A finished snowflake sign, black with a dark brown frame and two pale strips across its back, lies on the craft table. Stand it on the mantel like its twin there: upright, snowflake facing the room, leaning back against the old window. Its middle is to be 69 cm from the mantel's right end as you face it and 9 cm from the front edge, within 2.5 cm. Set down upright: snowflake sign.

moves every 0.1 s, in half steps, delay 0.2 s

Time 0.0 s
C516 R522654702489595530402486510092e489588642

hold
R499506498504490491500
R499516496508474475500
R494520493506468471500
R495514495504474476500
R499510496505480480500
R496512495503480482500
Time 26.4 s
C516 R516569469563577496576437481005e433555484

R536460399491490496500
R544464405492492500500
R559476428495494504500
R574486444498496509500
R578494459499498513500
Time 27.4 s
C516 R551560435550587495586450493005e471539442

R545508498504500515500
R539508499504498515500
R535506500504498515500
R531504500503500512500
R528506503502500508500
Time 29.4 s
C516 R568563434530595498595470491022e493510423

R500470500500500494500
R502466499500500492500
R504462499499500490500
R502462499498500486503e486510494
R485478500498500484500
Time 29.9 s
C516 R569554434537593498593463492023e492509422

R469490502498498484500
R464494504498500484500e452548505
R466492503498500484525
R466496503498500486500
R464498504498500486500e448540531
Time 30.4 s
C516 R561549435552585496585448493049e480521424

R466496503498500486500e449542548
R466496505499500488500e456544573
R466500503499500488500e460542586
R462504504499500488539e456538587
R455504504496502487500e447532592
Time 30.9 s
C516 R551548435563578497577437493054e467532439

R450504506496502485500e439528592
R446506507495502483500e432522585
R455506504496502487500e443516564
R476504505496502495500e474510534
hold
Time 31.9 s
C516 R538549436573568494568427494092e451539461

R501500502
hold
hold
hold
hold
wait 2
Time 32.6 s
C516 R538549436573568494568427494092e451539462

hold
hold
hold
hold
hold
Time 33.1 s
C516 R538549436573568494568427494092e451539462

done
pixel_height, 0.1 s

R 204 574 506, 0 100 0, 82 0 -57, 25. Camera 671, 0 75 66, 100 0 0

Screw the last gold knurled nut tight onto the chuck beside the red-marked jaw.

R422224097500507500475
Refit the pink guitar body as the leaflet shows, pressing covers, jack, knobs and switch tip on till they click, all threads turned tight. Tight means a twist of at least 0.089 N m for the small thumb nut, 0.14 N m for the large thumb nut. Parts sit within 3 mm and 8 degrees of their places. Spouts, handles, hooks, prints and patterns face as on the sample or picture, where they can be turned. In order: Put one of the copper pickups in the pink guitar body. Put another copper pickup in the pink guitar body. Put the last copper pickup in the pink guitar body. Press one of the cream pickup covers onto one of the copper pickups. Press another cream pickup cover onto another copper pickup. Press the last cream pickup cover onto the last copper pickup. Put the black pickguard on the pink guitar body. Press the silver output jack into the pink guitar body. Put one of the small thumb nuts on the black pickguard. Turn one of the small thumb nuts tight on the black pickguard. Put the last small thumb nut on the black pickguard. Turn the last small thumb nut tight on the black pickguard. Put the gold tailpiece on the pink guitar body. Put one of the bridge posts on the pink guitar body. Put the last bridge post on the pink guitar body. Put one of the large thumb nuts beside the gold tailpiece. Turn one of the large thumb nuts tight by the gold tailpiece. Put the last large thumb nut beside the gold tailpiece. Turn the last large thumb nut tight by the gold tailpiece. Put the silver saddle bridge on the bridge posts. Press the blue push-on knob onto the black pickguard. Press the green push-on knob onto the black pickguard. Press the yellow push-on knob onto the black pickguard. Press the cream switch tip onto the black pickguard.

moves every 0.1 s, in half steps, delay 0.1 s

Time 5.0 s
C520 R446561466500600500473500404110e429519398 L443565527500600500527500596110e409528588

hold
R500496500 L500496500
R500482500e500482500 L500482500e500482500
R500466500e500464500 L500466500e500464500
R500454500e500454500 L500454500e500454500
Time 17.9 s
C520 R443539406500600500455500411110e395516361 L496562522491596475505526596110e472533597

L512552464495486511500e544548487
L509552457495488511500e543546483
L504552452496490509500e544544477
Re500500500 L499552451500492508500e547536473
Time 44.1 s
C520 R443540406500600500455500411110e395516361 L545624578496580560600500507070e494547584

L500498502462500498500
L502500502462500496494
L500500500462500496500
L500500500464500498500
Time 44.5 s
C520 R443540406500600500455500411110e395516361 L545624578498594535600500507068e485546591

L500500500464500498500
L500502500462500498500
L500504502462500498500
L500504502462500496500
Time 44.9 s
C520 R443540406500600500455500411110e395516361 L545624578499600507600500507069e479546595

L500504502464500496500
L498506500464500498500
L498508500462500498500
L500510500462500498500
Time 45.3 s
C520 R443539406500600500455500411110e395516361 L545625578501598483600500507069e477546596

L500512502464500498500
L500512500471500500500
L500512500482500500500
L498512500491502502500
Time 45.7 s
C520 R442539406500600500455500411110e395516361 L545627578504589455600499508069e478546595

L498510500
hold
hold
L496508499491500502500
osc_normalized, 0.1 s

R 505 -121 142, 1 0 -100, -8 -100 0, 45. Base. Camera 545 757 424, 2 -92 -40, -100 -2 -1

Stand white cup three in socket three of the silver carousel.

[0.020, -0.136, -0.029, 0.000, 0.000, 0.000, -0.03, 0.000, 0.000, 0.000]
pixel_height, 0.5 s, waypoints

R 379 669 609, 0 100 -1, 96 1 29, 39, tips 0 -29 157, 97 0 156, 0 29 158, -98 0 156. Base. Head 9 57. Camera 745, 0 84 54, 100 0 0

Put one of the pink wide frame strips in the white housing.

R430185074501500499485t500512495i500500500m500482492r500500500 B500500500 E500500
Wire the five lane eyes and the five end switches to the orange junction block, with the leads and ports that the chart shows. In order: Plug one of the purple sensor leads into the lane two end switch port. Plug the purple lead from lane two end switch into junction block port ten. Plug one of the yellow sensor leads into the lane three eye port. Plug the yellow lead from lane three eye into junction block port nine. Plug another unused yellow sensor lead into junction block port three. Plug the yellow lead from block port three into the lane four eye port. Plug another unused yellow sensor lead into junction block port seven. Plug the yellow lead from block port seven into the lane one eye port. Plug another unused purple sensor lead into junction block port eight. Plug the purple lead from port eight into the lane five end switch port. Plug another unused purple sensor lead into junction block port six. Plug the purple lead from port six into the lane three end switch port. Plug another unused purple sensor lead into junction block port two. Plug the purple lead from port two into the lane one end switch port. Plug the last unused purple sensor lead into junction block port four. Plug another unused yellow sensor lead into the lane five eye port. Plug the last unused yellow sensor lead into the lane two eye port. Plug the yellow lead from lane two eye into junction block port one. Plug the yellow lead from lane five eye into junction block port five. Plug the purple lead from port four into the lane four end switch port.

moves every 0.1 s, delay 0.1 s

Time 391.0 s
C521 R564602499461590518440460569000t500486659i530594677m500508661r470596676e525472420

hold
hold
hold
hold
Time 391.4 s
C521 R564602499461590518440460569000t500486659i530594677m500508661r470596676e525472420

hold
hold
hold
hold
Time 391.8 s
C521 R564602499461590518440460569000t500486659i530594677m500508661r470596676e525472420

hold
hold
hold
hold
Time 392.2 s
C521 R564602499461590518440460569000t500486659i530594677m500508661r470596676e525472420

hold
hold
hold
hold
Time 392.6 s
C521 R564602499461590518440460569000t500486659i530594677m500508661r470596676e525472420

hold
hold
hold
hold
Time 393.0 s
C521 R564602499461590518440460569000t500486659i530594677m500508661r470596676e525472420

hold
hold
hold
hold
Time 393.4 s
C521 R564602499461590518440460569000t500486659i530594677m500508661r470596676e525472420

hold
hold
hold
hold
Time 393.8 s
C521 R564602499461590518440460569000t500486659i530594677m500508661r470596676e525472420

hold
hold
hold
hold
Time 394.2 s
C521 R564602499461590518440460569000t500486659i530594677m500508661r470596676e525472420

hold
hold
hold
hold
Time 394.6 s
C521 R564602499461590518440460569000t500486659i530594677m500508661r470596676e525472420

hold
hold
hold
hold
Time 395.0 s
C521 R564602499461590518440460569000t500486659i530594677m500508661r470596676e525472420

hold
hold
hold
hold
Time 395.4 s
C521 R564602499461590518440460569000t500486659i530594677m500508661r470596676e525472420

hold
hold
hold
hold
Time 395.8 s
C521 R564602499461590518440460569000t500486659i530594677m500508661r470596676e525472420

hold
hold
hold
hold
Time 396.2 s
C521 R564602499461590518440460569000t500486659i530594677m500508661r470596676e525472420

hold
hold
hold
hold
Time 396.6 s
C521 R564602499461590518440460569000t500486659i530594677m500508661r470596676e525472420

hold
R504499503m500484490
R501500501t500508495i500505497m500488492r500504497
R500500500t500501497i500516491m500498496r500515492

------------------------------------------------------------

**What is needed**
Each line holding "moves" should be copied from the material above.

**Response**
moves every 0.1 s, in half steps, delay 0.2 s
moves every 0.1 s, in half steps, delay 0.1 s
moves every 0.1 s, delay 0.1 s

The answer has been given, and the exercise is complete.